Data governance is important because it brings meaning to an organization’s data. It adds trust and understanding to an organization’s data through stewardship and a robust business glossary, thus accelerating digital transformation across the enterprise.
Why is data governance important?
Data governance is about managing data and processes so data can be used as a consistent, secure and organized asset that meets policies and standards. Effective, enterprise-grade data governance does the following:
- Breaks down departmental silos
- Determines policies
- Supports the data stewardship process
- Shows how data is organized
- Aligns terms across the organization
- Connects technical databases and those terms.
Data governance is important because it goes beyond data management or master data management; it allows data citizens to access the right information and extract value from the data.
What are the benefits of data governance?
Effective data governance brings value to all team members across the organization. Data governance can address a number of use cases, but data governance brings value to these conditions in similar ways.
Data governance creates a shared language
Data governance allows teammates across departments to define business terminology, KPIs, rules, policies and more so everyone in the organization speaks the same language. By creating this shared language, organizations build a common understanding and leverage the same, consistent and trusted information.
Data governance brings people together to collaborate
Data governance provides a framework for collaboration through a shared language; teammates within and across departments can communicate using the same terminology and analyze the same data. Additionally, clarifying roles and responsibilities eliminates confusion and makes data processes and collaboration easy to follow.
Data governance makes data meaningful
Data governance brings context to an organization’s data.It enables teams to organize, document and evaluate the quality of available information assets. By defining terminologies, establishing controls, identifying responsibilities, and more, data governance makes sure all teammates have the context they need to trust data, access data, and develop valuable insights.
Creating a data governance plan
Now that you understand the importance of data governance, you need to understand how to put data governance into practice. As you begin to develop your data governance strategy, you should consider the following steps:
1. Acknowledge the disconnect between IT and the business.
Although IT supports your data needs as custodians, the business knows its data the best and is able to explain how supply chain, P&L results, and other business reports drive real business results.
In many cases, your IT organization should help the business by empowering end users to use technology platforms and enable self-service, rather than creating or managing data assets, terms, spreadsheets, and reports for departments. The amount of data a successful organization leverages on a daily basis should be exponentially beyond the capabilities of employees that support your IT tools.
When the lines of business are able to create and define their own terms and data flows in a system of record, they will be able to better realize their efficiencies (or inefficiencies) and solve their own business problems faster.
2. Articulate the value of data governance to business users
If your business users continue to see data governance as an IT issue, clarify the value that high quality and accessible data can bring to all units of the business. Estimate and communicate the ROI of a data governance program so the benefits feel more real to them. Consider sharing how there are varying advantages for different teams:
- Sales and marketing – Increase sales by using higher quality data to create more targeted campaigns
- Procurement – Reduce costs by using governed data to optimize purchasing processes and supply chain
- Legal and compliance – Avoid non-compliance, breaches, and fines by establishing ownership and policies around data.

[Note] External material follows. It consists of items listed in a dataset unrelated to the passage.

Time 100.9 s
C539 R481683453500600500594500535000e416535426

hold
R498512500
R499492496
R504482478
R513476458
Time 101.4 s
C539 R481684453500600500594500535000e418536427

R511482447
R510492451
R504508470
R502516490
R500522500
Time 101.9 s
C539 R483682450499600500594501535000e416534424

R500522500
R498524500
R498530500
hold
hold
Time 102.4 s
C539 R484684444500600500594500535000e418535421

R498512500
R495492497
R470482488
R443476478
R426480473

- Finance – Improve reporting with better governed and easily accessible data.
3. Implement technology strategically
The reality is there are many great technologies that leverage new capabilities to discover data and tag terms to accelerate the heavy lifting of data recognition. However, at the end of the day, the bottom-up approach must be verified by the respective business owners and stewards. In many cases, unique business processes often become exceptions – requiring human interactions anyway. A growing company that wants to accelerate its profits and reduce its risks will often outsmart the structured environments that automation often relies on.
- Can any technology accurately detect dynamic changes in business workflows between business units, legal, privacy, compliance, HR, vendors, or suppliers?

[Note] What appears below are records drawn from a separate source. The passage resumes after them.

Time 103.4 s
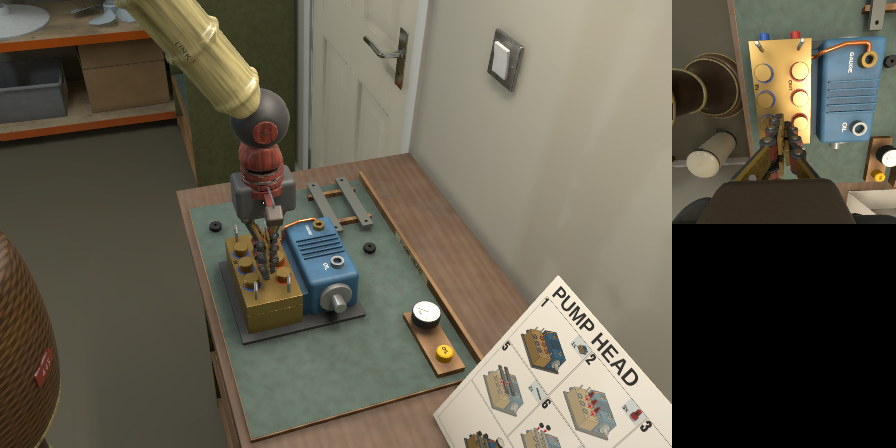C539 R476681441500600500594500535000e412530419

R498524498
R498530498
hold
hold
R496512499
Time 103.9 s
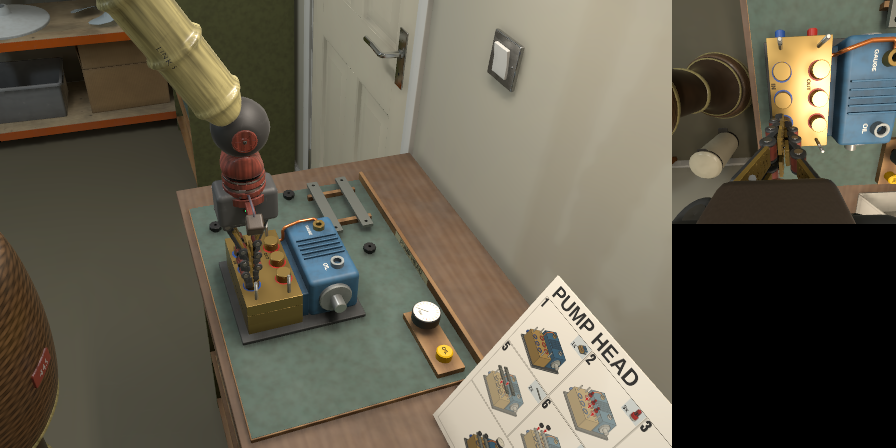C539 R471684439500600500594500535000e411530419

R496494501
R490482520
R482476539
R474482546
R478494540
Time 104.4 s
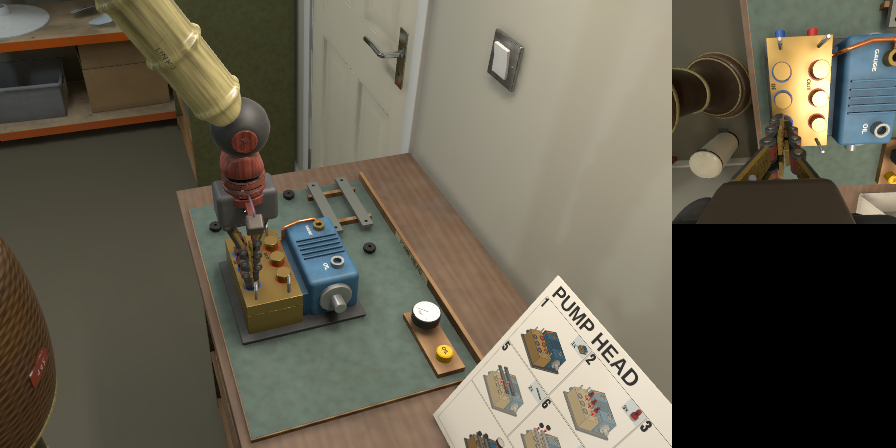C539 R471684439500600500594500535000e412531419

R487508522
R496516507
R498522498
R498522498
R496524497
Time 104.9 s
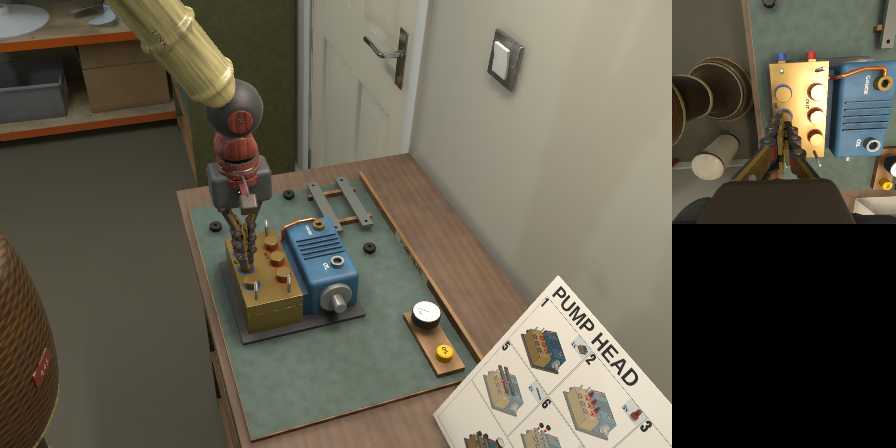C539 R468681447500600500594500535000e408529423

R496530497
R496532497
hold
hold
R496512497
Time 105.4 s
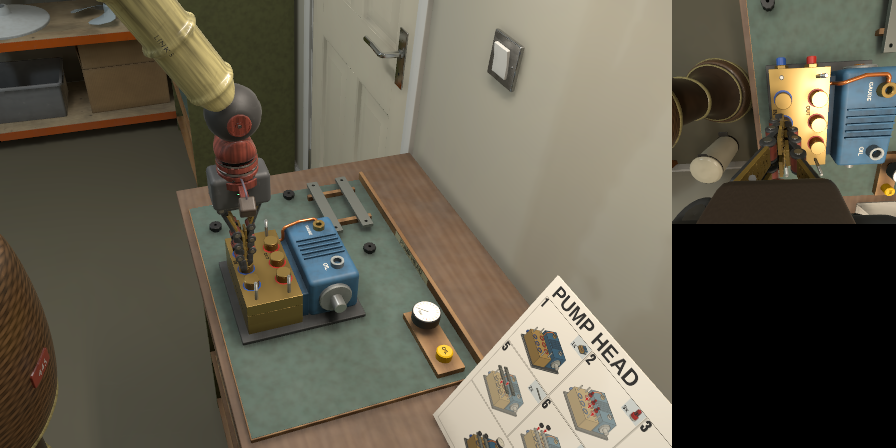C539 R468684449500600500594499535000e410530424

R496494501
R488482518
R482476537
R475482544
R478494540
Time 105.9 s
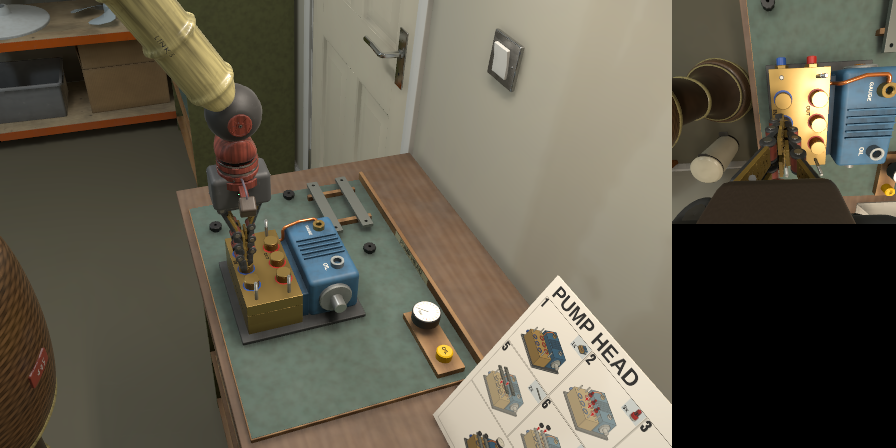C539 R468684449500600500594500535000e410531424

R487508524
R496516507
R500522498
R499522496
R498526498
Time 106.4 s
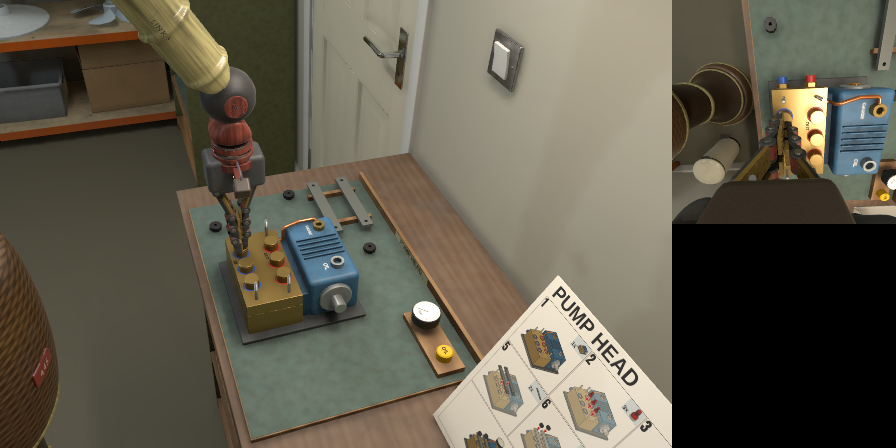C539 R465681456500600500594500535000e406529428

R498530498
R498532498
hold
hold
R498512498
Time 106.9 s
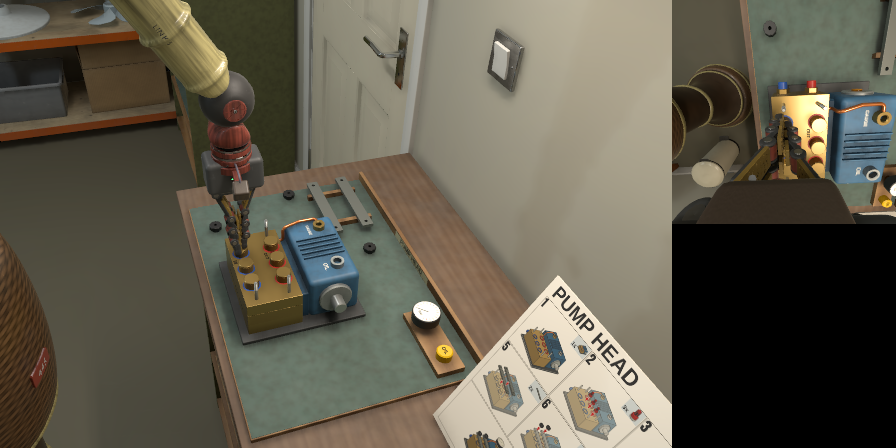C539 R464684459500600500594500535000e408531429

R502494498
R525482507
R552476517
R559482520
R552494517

- How is the flow of information recorded by your organization today to make intelligent decisions on how information should flow tomorrow?

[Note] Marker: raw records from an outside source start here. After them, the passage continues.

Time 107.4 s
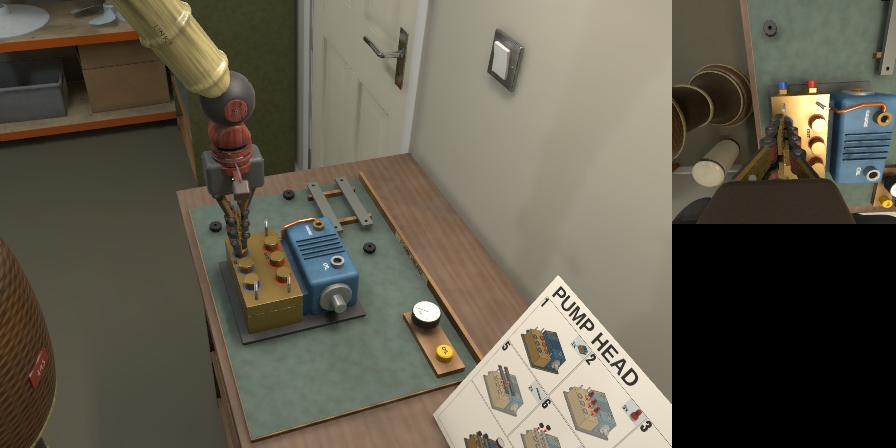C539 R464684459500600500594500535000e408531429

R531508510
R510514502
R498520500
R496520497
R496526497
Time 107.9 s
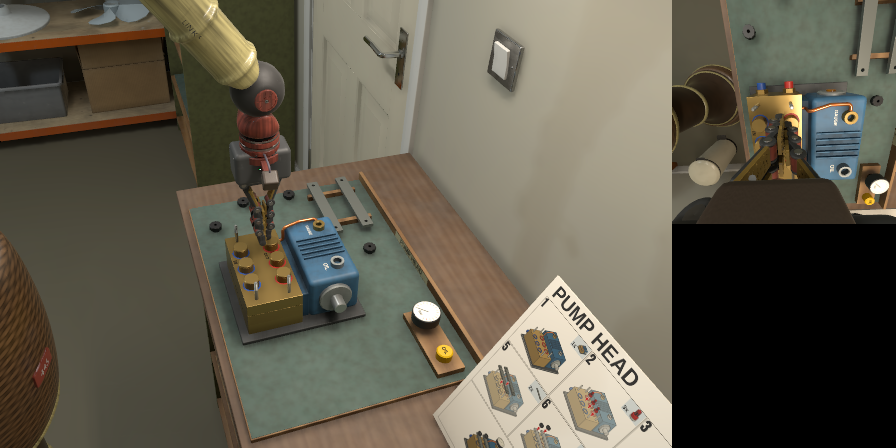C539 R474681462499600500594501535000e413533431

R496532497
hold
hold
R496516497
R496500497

People are at the center of these business-driven decisions, and technology should be leveraged to assist in recording human processes, not solely depended upon for innovation or decision making.
Keep pace with change
Remember that data governance is not just a one-off project or program. Data needs to be dynamic. Data practices need to evolve as the company and market landscape evolve. Consistently check on the changing needs of business users. Invest in technology that automates data processes. Stay abreast of industry trends and ultimately remember the importance of data governance to accelerate digital transformation.